Converting IV Ceftriaxone to Oral Cefuroxime (Ceftin)
When converting from IV ceftriaxone to oral cefuroxime (Ceftin), the recommended dosage is 500 mg orally twice daily (q12h).
Rationale for Conversion
Cefuroxime is a second-generation cephalosporin that provides appropriate coverage for many of the same pathogens targeted by IV ceftriaxone.
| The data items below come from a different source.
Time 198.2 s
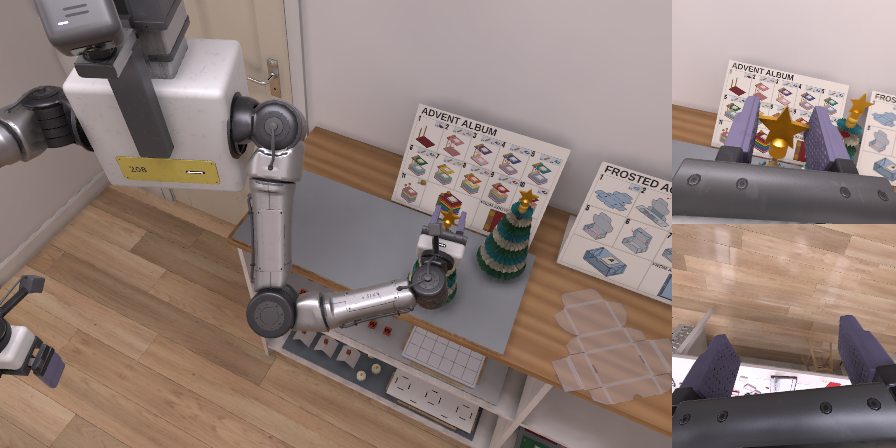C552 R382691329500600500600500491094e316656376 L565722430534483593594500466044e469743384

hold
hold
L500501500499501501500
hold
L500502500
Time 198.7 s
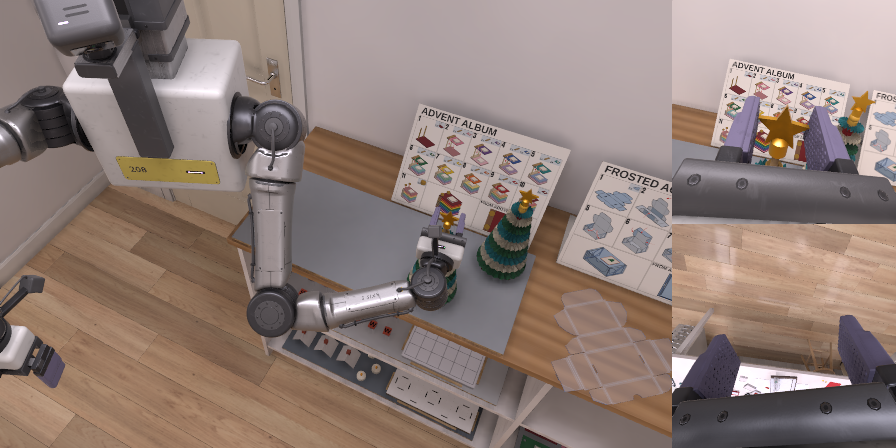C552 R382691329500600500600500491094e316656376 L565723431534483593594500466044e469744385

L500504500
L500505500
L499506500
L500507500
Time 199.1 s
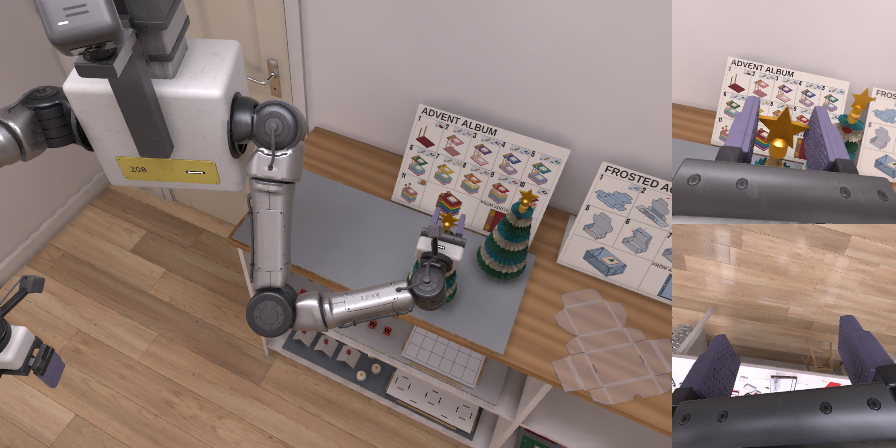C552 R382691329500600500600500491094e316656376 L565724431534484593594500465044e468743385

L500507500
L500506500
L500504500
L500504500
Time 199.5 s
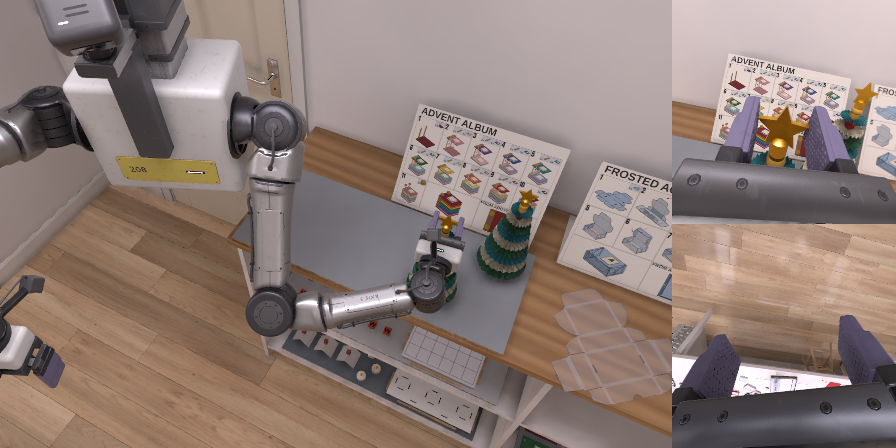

When patients show clinical improvement on IV therapy and are ready for oral conversion, cefuroxime offers several advantages:
- Good bioavailability when taken orally
- Similar spectrum of activity against common pathogens
- Established efficacy in various infection types
- Well-tolerated side effect profile
Dosing Guidelines
The standard adult dosing for oral cefuroxime (Ceftin) after IV ceftriaxone is:
| Infection Type | Recommended Dosage | Duration |
|---|---|---|
| Most infections | 500 mg PO q12h | 5-7 days* |
| Severe infections | 500 mg PO q8h | 10-14 days |
*Total duration includes both IV and oral therapy combined
Considerations for Specific Pathogens
The appropriateness of conversion depends on the targeted pathogen:
- Streptococcus pneumoniae: Cefuroxime provides good coverage, especially for penicillin-sensitive strains 1
- Haemophilus influenzae: Cefuroxime is effective but less active than cefpodoxime against this pathogen 1
- Moraxella catarrhalis: Cefuroxime provides adequate coverage
Alternative Oral Options
If cefuroxime is not suitable, consider these alternatives based on the pathogen:
- Cefpodoxime proxetil: 200 mg PO q12h - Better activity against H. influenzae than cefuroxime 1
- Cefdinir: 300 mg PO q12h - Well-tolerated with good palatability 1
- Cefixime: 400 mg PO once daily - Good for gram-negative coverage but limited gram-positive activity 1
- Amoxicillin-clavulanate: 875 mg PO q12h - For broader coverage including anaerobes 1
Clinical Decision Algorithm
Confirm clinical improvement on IV ceftriaxone:
- Decreasing fever
- Improving symptoms
- Declining inflammatory markers
Verify patient can tolerate oral medications:
- No vomiting
- Functioning GI tract
- Able to swallow
Check pathogen susceptibility (if culture results available):
- Ensure the isolated organism is susceptible to cefuroxime
- Consider MIC values when available
Initiate oral therapy with cefuroxime 500 mg PO q12h
Monitor for clinical response after conversion:
- Continued improvement in symptoms
- No recurrence of fever
- No new adverse effects
Common Pitfalls to Avoid
- Inadequate duration: Ensure the total course (IV + oral) is appropriate for the specific infection
- Premature conversion: Patients should demonstrate clear clinical improvement before switching to oral therapy
- Inappropriate selection: For certain pathogens (e.g., MRSA, Pseudomonas), cefuroxime may not provide adequate coverage
- Dosing errors: The 500 mg twice daily dosing is standard; lower doses may be inadequate for many infections
Special Considerations
- For patients with renal impairment (CrCl <30 mL/min), reduce dosage to 500 mg once daily
- Take cefuroxime with food to enhance absorption and bioavailability
- Avoid administration with antacids which may reduce absorption
By following these guidelines, you can effectively transition patients from IV ceftriaxone to oral cefuroxime while maintaining appropriate antimicrobial coverage and promoting patient recovery.